Failed to Start TiFlash Deployment

Note:
This topic has been translated from a Chinese forum by GPT and might contain errors.

Original topic: 部署tiflash启动失败

| username: atidat

【TiDB Usage Environment】Production Environment or Test Environment or POC
【TiDB Version】V6.2.0
【Encountered Problem】TiFlash failed to start
【Reproduction Path】What operations were performed to encounter the problem
After deploying the TiDB cluster through tidb-operator, deploy TiFlash separately
【Problem Phenomenon and Impact】
TiFlash failed to start.

【Attachments】Related logs and monitoring (https://metricstool.pingcap.com/)

[2022/08/23 11:16:51.617 +00:00] [ERROR] [<unknown>] ["Application:DB::Exception: The configuration \"storage.raft.dir\" should be an array of strings. Please check your configuration file."] [thread_id=1]

Corresponding source code

Call point
if (auto kvstore_paths = get_checked_qualified_array(table, "raft.dir"); kvstore_paths)
        kvstore_data_path = *kvstore_paths;

Error point
auto get_checked_qualified_array = [log](const std::shared_ptr<cpptoml::table> table, const char * key) -> cpptoml::option<Strings> {
        auto throw_invalid_value = [log, key]() {
            String error_msg = fmt::format("The configuration \"storage.{}\" should be an array of strings. Please check your configuration file.", key);
            LOG_FMT_ERROR(log, "{}", error_msg);
            throw Exception(error_msg, ErrorCodes::INVALID_CONFIG_PARAMETER);
        };
        // not exist key
        if (!table->contains_qualified(key))
            return cpptoml::option<Strings>();

        // key exist, but not array
        auto qualified_ptr = table->get_qualified(key);
        if (!qualified_ptr->is_array())
        {
            throw_invalid_value();
        }
        // key exist, but can not convert to string array, maybe it is an int array
        auto string_array = table->get_qualified_array_of<String>(key);
        if (!string_array)
        {
            throw_invalid_value();
        }
        return string_array;
    };

If the question is about performance optimization or troubleshooting, please download the script and run it. Please select all and copy-paste the terminal output.

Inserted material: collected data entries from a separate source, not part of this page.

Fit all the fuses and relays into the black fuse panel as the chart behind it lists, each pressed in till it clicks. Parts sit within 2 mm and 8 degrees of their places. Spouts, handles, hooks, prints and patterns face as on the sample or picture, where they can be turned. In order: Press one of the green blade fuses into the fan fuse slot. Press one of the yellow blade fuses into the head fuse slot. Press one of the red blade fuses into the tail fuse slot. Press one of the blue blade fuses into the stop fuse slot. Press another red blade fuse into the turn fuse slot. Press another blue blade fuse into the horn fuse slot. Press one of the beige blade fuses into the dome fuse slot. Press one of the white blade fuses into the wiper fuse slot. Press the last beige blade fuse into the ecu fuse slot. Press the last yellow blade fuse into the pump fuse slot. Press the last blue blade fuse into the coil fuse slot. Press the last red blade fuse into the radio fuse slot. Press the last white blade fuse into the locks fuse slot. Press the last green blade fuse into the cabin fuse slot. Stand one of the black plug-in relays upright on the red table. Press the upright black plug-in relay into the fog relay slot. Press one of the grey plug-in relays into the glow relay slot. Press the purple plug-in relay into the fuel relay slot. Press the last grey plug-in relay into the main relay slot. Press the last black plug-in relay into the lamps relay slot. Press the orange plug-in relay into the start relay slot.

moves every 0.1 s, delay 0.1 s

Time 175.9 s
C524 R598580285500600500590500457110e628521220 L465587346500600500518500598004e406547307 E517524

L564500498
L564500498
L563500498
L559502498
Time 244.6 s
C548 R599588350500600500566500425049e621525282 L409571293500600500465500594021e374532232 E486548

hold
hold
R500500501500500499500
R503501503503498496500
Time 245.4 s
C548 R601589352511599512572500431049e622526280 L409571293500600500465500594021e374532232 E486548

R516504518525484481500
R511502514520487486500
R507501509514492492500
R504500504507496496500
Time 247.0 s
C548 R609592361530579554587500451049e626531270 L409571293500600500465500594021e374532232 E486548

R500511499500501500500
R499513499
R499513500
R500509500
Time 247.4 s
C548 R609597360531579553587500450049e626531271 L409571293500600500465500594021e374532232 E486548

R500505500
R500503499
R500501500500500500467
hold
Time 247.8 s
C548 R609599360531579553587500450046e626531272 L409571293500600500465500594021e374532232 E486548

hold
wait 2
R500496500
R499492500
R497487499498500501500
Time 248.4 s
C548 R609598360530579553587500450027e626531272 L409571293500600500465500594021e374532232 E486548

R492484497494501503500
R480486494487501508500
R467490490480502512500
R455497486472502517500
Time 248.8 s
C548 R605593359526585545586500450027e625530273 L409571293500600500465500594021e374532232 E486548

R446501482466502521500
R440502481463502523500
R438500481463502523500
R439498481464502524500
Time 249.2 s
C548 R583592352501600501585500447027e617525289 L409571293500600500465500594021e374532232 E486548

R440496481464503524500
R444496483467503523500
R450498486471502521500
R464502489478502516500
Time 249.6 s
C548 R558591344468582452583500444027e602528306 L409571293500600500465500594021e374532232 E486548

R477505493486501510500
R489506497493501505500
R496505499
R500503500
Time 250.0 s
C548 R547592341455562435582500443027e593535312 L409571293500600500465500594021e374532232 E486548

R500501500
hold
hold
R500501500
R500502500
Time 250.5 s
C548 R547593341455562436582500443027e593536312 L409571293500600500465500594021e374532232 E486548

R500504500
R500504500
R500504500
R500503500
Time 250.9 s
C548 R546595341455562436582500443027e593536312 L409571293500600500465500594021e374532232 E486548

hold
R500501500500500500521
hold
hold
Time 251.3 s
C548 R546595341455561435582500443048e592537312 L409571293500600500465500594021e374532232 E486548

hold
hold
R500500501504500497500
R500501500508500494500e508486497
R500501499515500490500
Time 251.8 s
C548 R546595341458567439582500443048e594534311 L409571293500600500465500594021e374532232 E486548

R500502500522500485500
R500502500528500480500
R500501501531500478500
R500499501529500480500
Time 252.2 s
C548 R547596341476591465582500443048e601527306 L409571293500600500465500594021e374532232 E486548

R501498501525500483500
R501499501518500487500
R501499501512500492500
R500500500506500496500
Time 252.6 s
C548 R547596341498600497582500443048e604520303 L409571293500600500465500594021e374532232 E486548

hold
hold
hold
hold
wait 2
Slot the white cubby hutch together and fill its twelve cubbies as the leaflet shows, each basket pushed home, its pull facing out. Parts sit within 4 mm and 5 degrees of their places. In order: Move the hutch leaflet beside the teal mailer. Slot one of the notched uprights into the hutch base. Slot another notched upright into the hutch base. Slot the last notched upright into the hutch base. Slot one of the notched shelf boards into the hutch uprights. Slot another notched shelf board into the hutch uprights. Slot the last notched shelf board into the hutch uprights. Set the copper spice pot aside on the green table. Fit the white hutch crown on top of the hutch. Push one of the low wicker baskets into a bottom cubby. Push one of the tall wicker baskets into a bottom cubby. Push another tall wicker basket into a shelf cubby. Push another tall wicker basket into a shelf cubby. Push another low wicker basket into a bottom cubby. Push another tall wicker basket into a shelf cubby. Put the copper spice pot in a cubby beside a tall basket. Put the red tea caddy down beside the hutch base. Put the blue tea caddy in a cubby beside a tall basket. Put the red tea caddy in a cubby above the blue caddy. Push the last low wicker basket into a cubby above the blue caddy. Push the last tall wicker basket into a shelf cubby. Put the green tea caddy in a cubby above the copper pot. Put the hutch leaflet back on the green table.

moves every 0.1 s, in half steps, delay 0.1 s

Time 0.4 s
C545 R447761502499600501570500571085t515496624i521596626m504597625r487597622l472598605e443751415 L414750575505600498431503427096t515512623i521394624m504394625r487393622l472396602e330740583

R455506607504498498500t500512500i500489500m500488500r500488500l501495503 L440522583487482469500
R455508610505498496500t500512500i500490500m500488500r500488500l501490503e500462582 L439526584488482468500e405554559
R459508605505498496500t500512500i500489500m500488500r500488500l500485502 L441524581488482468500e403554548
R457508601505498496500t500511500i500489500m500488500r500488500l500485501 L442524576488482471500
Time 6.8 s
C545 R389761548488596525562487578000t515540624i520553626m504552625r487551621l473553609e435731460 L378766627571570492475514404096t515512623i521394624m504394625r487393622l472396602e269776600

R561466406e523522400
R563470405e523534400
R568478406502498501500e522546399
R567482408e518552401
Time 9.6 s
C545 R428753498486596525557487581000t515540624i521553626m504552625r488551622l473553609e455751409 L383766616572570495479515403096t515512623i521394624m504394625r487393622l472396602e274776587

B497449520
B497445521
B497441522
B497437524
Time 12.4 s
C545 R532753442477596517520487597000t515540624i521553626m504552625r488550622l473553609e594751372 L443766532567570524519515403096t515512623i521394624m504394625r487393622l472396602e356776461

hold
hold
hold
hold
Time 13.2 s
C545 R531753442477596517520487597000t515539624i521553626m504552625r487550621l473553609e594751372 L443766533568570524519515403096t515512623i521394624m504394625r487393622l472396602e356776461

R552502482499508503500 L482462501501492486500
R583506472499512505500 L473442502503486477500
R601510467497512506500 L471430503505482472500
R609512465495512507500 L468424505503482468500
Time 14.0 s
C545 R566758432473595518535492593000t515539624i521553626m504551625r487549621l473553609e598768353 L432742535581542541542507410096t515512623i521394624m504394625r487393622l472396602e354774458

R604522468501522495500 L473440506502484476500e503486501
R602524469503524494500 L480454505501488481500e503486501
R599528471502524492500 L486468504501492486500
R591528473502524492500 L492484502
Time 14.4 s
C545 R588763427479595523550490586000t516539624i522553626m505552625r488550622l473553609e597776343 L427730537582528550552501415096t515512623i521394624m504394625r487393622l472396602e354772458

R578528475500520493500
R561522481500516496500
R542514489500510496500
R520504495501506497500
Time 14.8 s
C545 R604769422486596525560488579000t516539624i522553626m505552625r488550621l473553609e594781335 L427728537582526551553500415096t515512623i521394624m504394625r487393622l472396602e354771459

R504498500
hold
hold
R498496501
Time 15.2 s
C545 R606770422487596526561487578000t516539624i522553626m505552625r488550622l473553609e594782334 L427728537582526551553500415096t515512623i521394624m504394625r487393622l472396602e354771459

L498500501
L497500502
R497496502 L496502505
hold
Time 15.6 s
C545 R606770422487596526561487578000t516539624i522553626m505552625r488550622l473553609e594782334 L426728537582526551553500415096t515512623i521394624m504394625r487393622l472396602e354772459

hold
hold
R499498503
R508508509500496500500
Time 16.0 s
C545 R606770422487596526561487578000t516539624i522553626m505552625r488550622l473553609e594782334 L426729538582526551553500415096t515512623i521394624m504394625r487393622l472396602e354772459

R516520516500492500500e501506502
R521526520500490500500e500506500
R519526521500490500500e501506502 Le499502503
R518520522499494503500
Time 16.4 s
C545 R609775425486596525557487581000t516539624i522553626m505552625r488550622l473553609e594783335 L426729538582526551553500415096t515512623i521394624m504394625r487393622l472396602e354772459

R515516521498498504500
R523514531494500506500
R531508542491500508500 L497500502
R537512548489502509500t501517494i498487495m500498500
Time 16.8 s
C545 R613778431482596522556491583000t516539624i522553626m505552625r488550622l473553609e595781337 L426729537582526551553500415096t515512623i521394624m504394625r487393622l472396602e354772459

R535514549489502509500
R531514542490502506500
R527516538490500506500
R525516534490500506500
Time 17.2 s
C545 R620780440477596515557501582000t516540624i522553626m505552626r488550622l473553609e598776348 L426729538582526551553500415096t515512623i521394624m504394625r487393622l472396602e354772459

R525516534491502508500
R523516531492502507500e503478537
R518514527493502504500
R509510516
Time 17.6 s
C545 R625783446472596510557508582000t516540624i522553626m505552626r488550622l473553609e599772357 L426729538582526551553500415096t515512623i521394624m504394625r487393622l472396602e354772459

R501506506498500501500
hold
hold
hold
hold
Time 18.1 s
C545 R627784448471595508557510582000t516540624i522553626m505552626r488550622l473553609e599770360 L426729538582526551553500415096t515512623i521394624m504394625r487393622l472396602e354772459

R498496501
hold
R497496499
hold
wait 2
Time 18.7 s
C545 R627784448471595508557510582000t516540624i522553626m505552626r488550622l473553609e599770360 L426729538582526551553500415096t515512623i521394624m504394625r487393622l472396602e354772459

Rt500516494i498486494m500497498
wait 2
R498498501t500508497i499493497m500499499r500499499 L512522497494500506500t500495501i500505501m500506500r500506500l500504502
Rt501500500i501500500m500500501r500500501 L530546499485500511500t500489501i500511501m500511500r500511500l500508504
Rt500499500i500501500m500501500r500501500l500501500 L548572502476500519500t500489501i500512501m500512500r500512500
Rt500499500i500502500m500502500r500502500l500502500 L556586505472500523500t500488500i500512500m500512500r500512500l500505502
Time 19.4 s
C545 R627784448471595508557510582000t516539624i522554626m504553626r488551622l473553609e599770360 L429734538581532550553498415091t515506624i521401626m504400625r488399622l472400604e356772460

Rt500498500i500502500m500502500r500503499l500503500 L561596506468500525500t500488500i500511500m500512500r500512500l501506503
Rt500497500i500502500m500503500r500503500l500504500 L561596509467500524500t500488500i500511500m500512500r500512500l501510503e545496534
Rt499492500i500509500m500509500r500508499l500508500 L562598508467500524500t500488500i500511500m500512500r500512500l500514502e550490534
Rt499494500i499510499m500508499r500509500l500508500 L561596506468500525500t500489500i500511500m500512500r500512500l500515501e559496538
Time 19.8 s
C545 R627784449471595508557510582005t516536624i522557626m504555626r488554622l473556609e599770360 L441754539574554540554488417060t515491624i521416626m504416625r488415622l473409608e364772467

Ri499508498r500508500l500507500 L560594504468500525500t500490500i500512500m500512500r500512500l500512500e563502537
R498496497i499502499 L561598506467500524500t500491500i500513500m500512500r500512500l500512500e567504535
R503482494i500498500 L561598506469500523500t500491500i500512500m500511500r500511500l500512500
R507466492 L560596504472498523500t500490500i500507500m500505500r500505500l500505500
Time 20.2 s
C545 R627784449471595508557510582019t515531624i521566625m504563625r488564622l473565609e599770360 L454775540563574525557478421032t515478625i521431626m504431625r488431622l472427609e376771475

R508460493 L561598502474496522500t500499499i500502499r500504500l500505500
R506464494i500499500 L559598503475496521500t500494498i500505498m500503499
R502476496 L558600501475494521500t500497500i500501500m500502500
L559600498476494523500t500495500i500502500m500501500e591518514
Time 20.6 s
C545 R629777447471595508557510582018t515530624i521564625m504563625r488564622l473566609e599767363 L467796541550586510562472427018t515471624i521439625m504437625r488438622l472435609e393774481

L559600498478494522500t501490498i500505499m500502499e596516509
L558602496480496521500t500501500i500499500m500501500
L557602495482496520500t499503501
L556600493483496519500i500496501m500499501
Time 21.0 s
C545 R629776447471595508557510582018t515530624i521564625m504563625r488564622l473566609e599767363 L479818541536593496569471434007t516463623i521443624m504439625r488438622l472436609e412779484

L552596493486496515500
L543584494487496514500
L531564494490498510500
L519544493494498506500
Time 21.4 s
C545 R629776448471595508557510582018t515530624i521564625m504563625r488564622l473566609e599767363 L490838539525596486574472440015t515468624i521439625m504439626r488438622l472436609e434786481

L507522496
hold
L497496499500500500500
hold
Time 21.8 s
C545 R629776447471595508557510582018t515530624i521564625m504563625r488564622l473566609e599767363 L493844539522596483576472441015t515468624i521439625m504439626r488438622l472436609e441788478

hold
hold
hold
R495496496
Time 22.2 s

| username: atidat | Original post link

According to the deployment reference here, it does not involve raft.dir related configuration.

| username: ShawnYan | Original post link

In the TiFlash configuration file, is this configuration item not written?

| username: 数据小黑 | Original post link

Reference: 专栏 - tiflash 6.0 on K8s 扩容与新特性实践 | TiDB 社区
Execute:

kubectl edit tc basic -n TiDB-cluster

Modify the TiFlash configuration as follows:

  TiFlash:
    baseImage: uhub.service.ucloud.cn/pingcap/TiFlash
    config:
      config: |
        [storage]
          [storage.main]
            dir = ["/data0/db"]
          [storage.raft]
            dir = ["/data0/kvstore"]
    maxFailoverCount: 3
    replicas: 3
    storageClaims:
    - resources:
        requests:
          storage: 10Gi

Add config, noting:

  1. Double nested config
  2. If there are configurations under storage, they all need to be specified in the configuration. In practice, the storage.main configuration is often missed, so be sure to check.

The configuration has some issues, just make some adjustments and it will be fine.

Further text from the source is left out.